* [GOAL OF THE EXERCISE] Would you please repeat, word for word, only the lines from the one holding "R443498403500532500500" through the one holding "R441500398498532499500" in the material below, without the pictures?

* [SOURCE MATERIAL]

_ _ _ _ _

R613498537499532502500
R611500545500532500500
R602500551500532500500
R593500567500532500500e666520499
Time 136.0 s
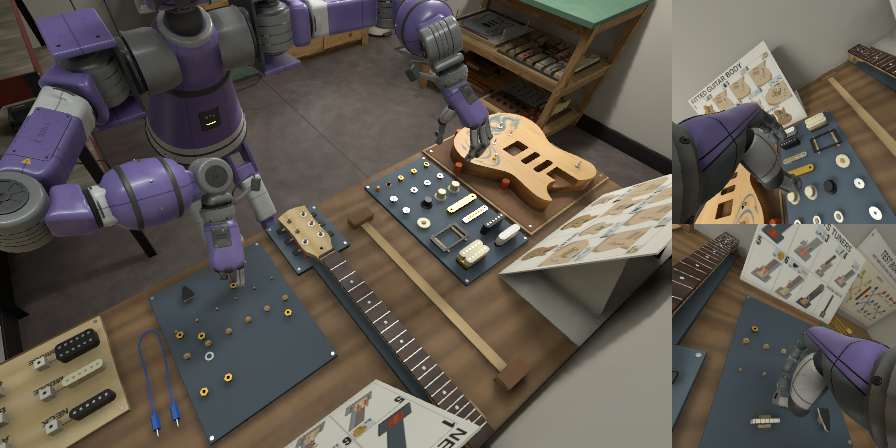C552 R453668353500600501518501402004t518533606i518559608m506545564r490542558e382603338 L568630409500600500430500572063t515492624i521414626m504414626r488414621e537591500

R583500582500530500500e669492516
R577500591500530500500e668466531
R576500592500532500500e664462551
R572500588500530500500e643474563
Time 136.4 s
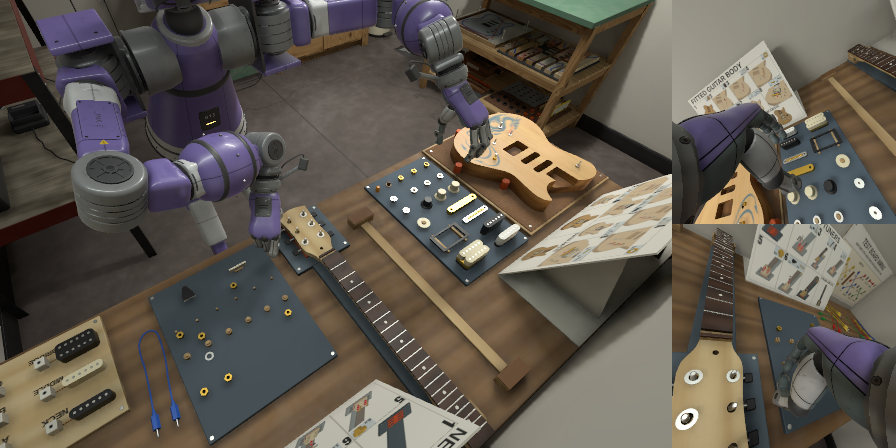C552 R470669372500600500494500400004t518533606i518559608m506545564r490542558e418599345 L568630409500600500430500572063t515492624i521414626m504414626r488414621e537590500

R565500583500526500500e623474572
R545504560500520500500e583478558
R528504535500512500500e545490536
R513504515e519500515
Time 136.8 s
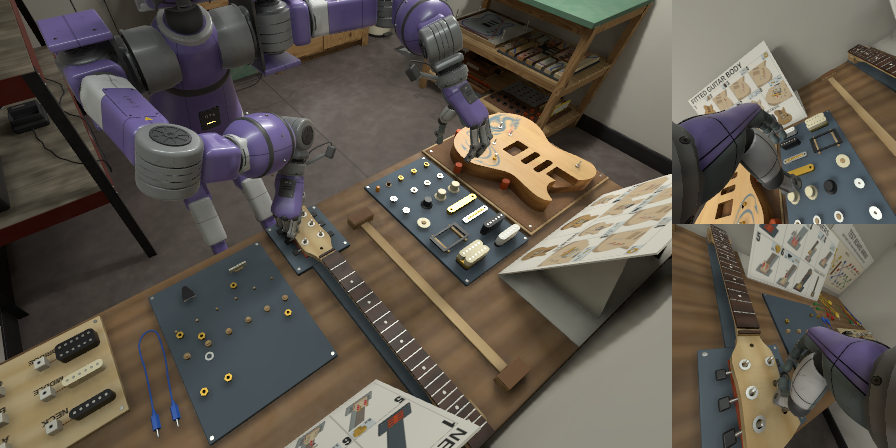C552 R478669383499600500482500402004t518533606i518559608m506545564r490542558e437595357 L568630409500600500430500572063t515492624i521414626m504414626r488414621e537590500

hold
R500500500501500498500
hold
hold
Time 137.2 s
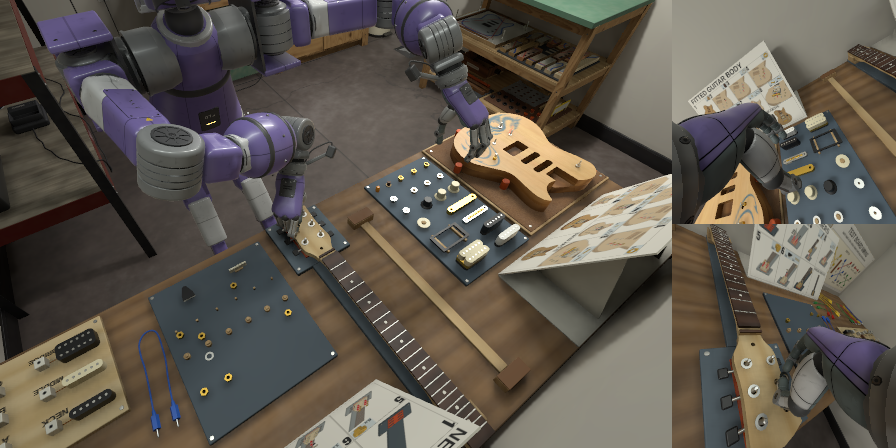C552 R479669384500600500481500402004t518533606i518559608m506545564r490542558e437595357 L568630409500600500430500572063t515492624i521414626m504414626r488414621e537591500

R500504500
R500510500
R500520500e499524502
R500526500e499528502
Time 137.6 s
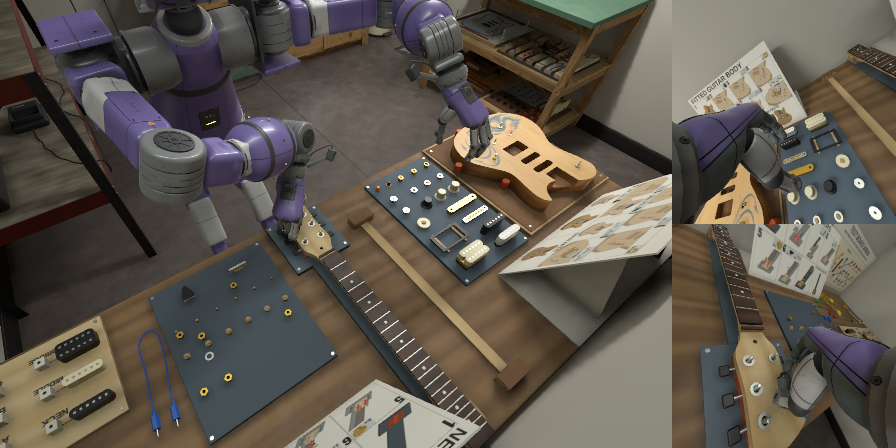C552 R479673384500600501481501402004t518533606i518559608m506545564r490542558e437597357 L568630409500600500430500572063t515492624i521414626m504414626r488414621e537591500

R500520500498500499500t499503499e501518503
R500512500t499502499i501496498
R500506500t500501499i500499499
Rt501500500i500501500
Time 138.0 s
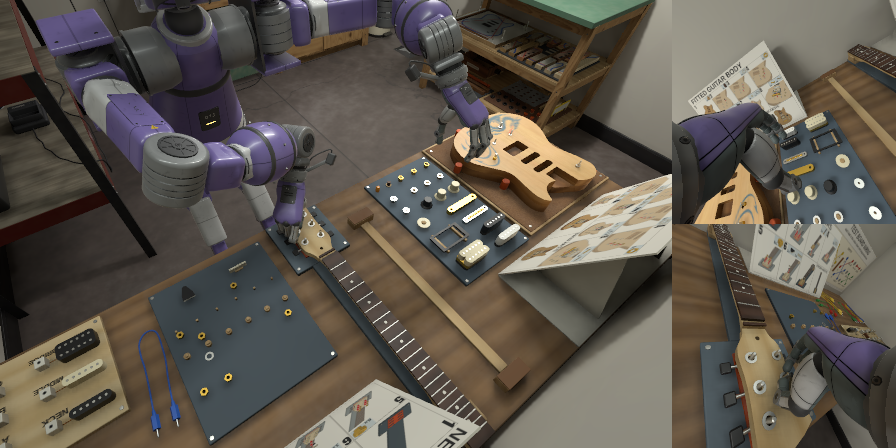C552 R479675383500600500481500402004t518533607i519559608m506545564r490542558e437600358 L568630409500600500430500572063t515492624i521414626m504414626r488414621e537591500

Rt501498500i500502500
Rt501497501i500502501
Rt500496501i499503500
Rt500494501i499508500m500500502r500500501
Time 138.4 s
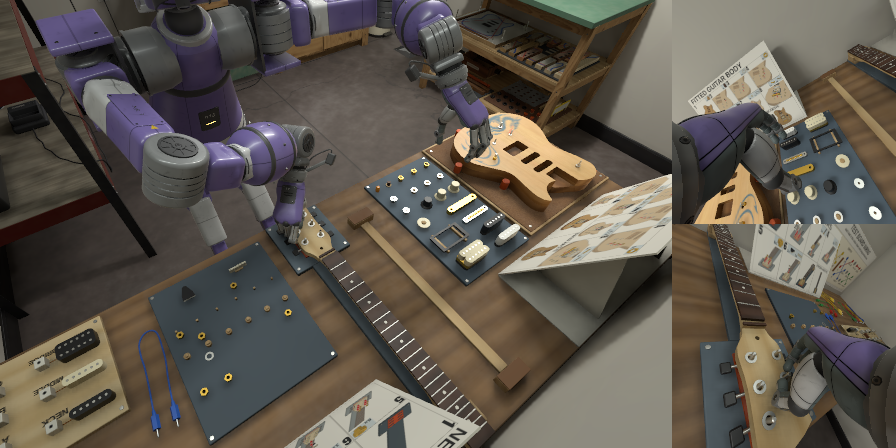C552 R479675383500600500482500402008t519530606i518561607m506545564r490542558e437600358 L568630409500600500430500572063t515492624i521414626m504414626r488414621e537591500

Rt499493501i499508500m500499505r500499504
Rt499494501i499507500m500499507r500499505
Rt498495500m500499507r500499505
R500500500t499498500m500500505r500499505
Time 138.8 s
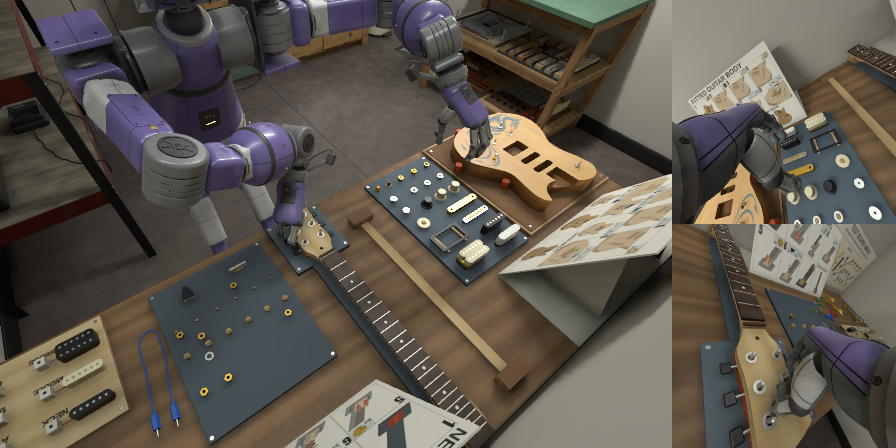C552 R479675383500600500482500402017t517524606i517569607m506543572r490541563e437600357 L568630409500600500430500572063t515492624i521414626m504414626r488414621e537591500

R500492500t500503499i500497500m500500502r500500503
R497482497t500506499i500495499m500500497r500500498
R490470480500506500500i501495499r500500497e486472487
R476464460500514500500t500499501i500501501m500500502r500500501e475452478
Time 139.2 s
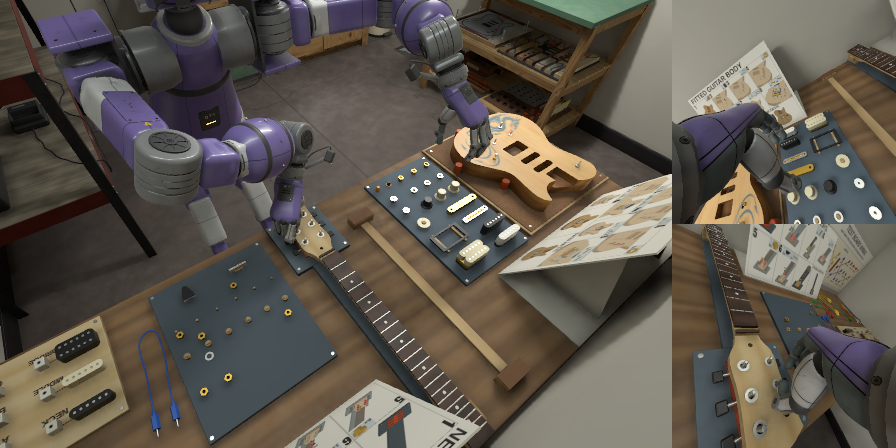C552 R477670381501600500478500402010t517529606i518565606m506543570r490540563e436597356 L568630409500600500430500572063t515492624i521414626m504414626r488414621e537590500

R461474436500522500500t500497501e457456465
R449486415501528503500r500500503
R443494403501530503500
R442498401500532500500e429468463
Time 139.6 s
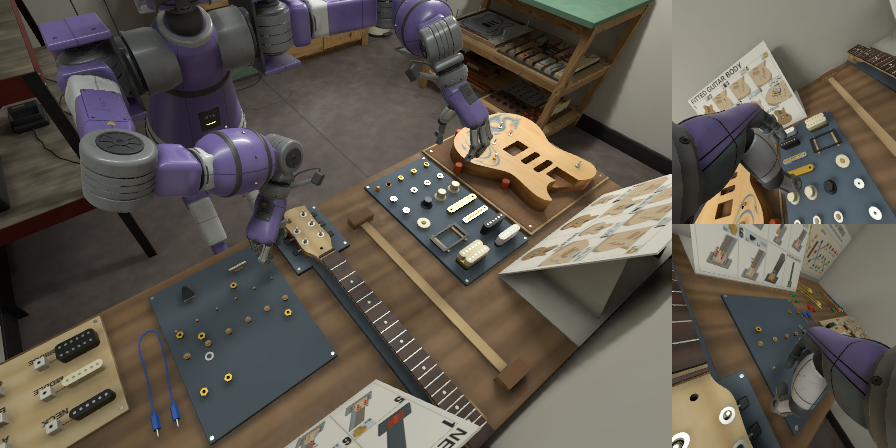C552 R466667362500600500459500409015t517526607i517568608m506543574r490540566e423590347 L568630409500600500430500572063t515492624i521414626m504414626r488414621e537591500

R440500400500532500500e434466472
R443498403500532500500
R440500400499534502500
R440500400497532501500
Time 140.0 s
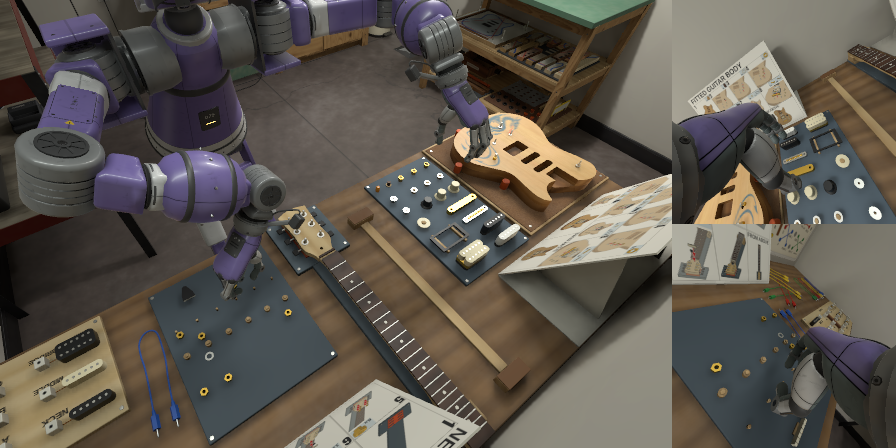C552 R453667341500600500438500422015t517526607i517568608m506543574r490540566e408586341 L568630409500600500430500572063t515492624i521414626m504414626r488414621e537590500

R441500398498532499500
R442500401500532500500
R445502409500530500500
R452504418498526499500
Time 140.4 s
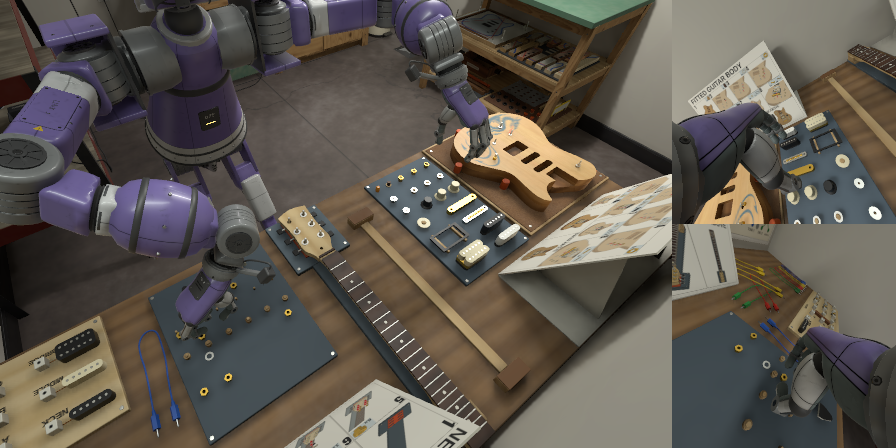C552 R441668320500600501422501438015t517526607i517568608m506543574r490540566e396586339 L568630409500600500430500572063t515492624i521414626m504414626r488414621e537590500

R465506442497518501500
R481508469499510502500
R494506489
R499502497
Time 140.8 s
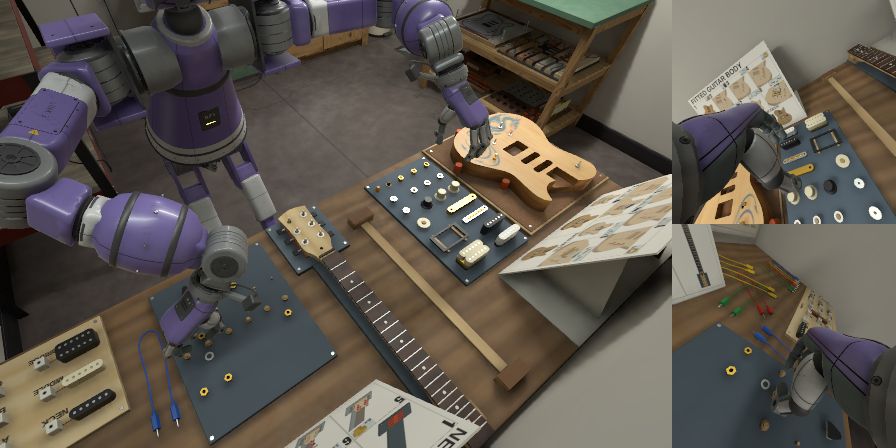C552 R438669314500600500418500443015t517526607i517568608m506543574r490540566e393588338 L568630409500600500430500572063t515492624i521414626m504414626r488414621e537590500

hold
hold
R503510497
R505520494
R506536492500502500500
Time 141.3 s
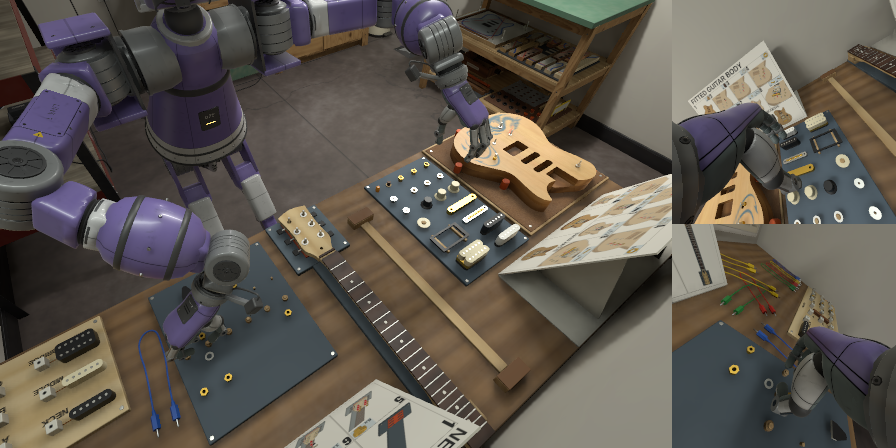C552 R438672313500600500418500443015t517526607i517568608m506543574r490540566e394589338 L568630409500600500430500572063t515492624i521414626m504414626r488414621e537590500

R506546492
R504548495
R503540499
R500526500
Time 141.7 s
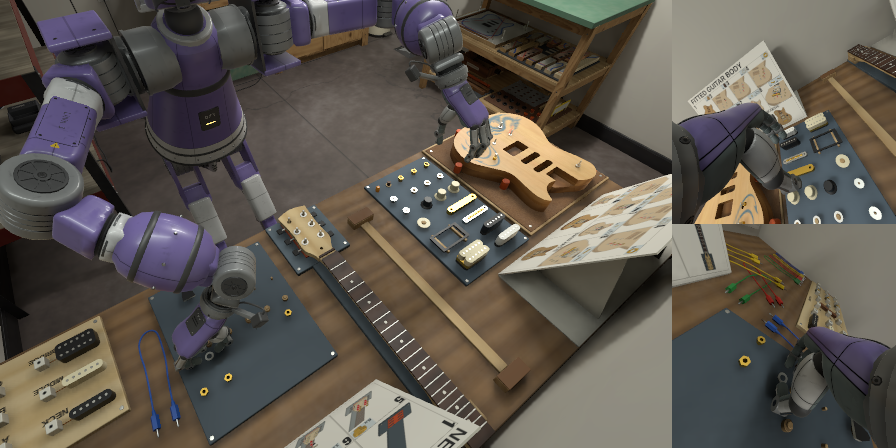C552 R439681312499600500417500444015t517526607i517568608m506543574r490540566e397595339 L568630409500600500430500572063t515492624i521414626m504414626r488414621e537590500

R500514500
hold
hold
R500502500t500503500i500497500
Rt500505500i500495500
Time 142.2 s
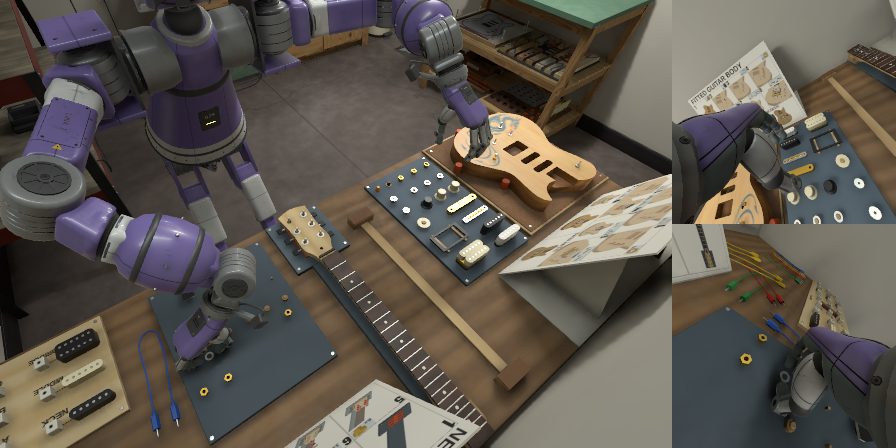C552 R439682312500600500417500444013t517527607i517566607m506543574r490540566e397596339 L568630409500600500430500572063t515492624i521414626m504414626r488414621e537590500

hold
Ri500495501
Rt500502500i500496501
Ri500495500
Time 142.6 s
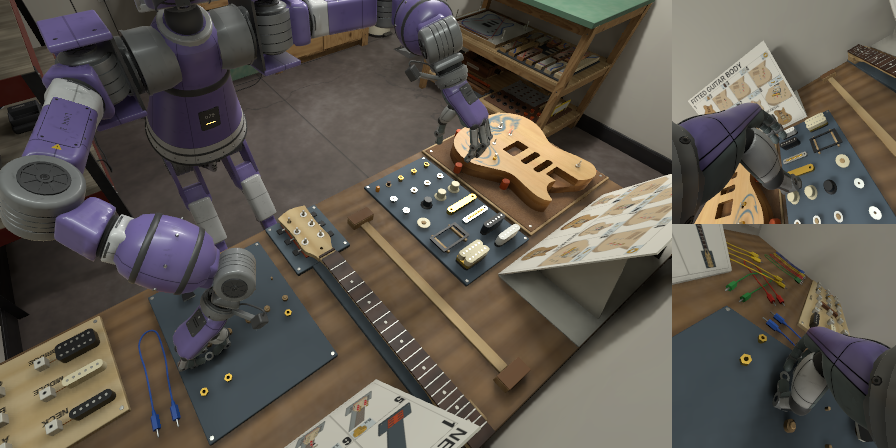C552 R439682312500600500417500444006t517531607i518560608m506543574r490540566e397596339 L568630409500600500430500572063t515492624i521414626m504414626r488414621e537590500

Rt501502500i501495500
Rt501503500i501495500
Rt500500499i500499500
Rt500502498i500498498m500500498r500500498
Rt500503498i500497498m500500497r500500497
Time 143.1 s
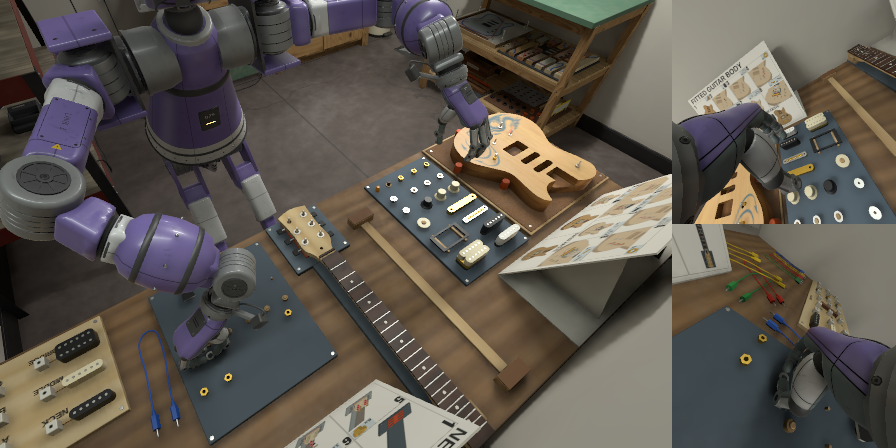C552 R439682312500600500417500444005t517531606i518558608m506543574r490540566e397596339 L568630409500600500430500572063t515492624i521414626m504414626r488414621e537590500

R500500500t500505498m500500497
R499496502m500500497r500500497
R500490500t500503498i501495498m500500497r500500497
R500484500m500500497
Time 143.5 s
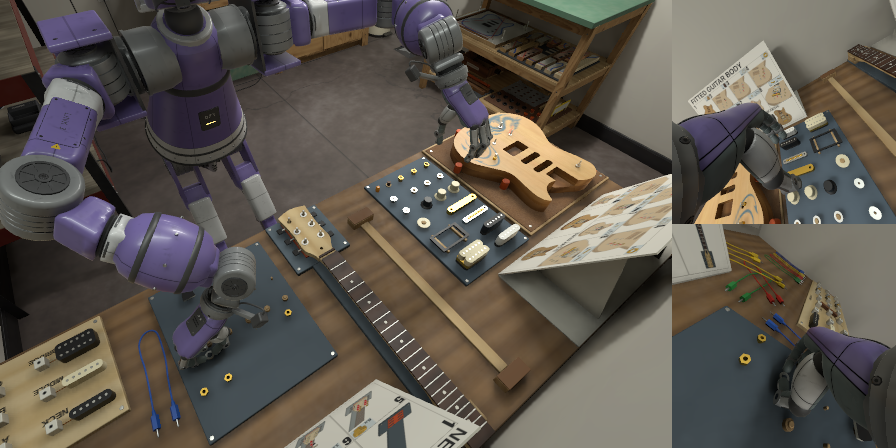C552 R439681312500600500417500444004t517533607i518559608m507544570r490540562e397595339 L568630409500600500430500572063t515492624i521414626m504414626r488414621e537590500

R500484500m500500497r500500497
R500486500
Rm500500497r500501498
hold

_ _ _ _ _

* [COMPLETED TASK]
R443498403500532500500
R440500400499534502500
R440500400497532501500
Time 140.0 s
C552 R453667341500600500438500422015t517526607i517568608m506543574r490540566e408586341 L568630409500600500430500572063t515492624i521414626m504414626r488414621e537590500

R441500398498532499500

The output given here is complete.